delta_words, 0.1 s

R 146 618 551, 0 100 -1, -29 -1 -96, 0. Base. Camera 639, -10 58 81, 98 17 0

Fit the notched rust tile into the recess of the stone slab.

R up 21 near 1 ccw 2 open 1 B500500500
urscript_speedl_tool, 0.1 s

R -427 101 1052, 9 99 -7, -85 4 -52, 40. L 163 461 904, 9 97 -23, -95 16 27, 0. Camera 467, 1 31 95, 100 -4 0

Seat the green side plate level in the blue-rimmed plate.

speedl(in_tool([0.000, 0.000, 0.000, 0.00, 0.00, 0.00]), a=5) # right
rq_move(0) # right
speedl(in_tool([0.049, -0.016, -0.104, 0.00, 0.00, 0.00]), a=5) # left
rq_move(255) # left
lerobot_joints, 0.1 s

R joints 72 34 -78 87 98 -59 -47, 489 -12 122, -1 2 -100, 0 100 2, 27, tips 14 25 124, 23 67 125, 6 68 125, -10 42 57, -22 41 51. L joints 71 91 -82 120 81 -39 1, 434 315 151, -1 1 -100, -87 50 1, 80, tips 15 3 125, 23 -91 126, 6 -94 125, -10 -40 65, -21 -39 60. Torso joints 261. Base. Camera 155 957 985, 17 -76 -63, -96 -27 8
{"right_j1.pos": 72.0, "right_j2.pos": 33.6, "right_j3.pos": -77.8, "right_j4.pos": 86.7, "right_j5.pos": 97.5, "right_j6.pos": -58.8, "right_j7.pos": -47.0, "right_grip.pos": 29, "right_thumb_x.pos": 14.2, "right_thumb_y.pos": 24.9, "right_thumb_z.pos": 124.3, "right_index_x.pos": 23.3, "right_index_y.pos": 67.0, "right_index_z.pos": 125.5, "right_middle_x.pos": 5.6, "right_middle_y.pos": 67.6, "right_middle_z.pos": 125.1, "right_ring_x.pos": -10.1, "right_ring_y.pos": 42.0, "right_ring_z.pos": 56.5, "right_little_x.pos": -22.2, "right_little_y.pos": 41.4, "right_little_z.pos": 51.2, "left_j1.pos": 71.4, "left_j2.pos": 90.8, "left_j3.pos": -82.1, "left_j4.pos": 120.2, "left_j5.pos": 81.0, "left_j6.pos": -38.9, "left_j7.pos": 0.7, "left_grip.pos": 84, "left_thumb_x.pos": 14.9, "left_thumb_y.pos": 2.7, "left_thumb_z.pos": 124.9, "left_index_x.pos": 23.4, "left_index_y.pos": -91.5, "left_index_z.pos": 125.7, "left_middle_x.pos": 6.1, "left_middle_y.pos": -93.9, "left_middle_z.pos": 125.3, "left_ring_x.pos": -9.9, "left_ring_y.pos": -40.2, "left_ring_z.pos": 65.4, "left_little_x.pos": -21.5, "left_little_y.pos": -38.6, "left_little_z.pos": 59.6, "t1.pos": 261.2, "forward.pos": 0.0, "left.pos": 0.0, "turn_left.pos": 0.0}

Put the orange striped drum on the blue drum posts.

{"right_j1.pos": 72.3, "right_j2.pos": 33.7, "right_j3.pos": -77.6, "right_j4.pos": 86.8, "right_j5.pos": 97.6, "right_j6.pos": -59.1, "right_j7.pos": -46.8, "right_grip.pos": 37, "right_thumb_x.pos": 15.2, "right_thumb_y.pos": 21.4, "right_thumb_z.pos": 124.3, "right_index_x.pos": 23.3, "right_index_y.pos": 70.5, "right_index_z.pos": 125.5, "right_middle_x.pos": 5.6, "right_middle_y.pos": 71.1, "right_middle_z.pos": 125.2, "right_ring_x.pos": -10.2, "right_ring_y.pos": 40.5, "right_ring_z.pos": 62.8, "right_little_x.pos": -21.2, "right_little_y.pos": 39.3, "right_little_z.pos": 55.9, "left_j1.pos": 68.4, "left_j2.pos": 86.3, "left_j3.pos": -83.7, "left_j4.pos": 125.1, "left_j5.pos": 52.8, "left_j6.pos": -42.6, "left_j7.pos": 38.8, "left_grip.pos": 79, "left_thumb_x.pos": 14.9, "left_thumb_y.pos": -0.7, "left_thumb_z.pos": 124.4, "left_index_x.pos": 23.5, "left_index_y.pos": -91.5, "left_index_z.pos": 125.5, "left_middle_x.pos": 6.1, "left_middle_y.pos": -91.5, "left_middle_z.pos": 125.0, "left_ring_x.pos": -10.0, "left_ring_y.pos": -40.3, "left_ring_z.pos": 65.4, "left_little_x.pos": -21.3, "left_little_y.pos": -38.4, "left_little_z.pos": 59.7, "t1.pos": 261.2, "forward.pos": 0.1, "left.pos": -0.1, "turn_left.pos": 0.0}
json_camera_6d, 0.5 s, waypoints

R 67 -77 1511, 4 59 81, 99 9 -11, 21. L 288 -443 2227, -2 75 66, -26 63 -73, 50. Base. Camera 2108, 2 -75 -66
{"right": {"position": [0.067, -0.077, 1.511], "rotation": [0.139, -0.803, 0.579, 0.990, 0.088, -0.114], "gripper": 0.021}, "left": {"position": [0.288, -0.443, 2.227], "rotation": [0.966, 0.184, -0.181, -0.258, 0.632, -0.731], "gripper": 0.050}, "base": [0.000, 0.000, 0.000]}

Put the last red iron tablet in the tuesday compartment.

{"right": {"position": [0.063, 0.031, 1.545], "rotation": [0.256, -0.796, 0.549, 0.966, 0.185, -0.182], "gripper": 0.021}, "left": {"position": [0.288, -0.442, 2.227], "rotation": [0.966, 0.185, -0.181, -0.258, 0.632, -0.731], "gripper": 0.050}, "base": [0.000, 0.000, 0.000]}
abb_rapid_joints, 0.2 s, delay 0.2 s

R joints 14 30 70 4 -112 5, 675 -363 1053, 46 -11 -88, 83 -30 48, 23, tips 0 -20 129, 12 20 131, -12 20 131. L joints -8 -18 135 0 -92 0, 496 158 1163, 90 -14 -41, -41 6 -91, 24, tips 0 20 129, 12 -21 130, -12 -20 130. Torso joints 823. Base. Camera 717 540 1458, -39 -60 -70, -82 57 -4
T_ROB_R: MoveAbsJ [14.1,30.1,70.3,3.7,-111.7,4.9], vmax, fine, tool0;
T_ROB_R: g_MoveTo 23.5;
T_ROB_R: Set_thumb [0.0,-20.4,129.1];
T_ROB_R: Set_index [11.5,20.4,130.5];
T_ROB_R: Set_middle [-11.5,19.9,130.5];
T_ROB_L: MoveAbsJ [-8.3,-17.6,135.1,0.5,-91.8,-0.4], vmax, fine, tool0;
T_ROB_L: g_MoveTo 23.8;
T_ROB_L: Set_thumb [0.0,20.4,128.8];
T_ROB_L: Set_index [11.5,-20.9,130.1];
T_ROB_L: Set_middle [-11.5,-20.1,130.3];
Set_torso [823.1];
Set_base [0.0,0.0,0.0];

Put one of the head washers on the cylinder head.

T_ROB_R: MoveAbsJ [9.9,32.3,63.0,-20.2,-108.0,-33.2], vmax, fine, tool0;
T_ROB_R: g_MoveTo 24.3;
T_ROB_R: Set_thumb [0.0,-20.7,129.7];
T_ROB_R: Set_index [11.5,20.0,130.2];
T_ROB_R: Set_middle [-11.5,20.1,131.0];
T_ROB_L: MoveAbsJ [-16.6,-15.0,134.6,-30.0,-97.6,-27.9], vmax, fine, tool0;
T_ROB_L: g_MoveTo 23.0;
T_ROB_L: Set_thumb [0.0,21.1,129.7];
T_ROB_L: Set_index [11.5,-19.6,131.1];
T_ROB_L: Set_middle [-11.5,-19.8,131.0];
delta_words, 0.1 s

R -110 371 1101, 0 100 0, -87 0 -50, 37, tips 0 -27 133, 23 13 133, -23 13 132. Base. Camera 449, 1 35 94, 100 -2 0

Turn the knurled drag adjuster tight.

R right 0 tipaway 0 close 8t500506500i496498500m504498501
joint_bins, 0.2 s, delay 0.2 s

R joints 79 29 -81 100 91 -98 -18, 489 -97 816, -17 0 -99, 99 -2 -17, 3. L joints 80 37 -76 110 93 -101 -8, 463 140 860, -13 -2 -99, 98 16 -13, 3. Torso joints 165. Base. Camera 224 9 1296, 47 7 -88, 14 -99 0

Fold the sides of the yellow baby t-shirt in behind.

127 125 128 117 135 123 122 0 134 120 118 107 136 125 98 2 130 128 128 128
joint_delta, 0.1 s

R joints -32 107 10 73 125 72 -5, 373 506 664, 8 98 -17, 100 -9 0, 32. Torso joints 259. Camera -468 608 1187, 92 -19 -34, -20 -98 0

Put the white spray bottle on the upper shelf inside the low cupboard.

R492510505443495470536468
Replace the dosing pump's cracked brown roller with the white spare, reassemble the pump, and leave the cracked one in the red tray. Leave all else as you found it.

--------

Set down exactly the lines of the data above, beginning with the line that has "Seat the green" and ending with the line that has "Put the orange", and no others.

Seat the green side plate level in the blue-rimmed plate.

speedl(in_tool([0.000, 0.000, 0.000, 0.00, 0.00, 0.00]), a=5) # right
rq_move(0) # right
speedl(in_tool([0.049, -0.016, -0.104, 0.00, 0.00, 0.00]), a=5) # left
rq_move(255) # left
lerobot_joints, 0.1 s

R joints 72 34 -78 87 98 -59 -47, 489 -12 122, -1 2 -100, 0 100 2, 27, tips 14 25 124, 23 67 125, 6 68 125, -10 42 57, -22 41 51. L joints 71 91 -82 120 81 -39 1, 434 315 151, -1 1 -100, -87 50 1, 80, tips 15 3 125, 23 -91 126, 6 -94 125, -10 -40 65, -21 -39 60. Torso joints 261. Base. Camera 155 957 985, 17 -76 -63, -96 -27 8
{"right_j1.pos": 72.0, "right_j2.pos": 33.6, "right_j3.pos": -77.8, "right_j4.pos": 86.7, "right_j5.pos": 97.5, "right_j6.pos": -58.8, "right_j7.pos": -47.0, "right_grip.pos": 29, "right_thumb_x.pos": 14.2, "right_thumb_y.pos": 24.9, "right_thumb_z.pos": 124.3, "right_index_x.pos": 23.3, "right_index_y.pos": 67.0, "right_index_z.pos": 125.5, "right_middle_x.pos": 5.6, "right_middle_y.pos": 67.6, "right_middle_z.pos": 125.1, "right_ring_x.pos": -10.1, "right_ring_y.pos": 42.0, "right_ring_z.pos": 56.5, "right_little_x.pos": -22.2, "right_little_y.pos": 41.4, "right_little_z.pos": 51.2, "left_j1.pos": 71.4, "left_j2.pos": 90.8, "left_j3.pos": -82.1, "left_j4.pos": 120.2, "left_j5.pos": 81.0, "left_j6.pos": -38.9, "left_j7.pos": 0.7, "left_grip.pos": 84, "left_thumb_x.pos": 14.9, "left_thumb_y.pos": 2.7, "left_thumb_z.pos": 124.9, "left_index_x.pos": 23.4, "left_index_y.pos": -91.5, "left_index_z.pos": 125.7, "left_middle_x.pos": 6.1, "left_middle_y.pos": -93.9, "left_middle_z.pos": 125.3, "left_ring_x.pos": -9.9, "left_ring_y.pos": -40.2, "left_ring_z.pos": 65.4, "left_little_x.pos": -21.5, "left_little_y.pos": -38.6, "left_little_z.pos": 59.6, "t1.pos": 261.2, "forward.pos": 0.0, "left.pos": 0.0, "turn_left.pos": 0.0}

Put the orange striped drum on the blue drum posts.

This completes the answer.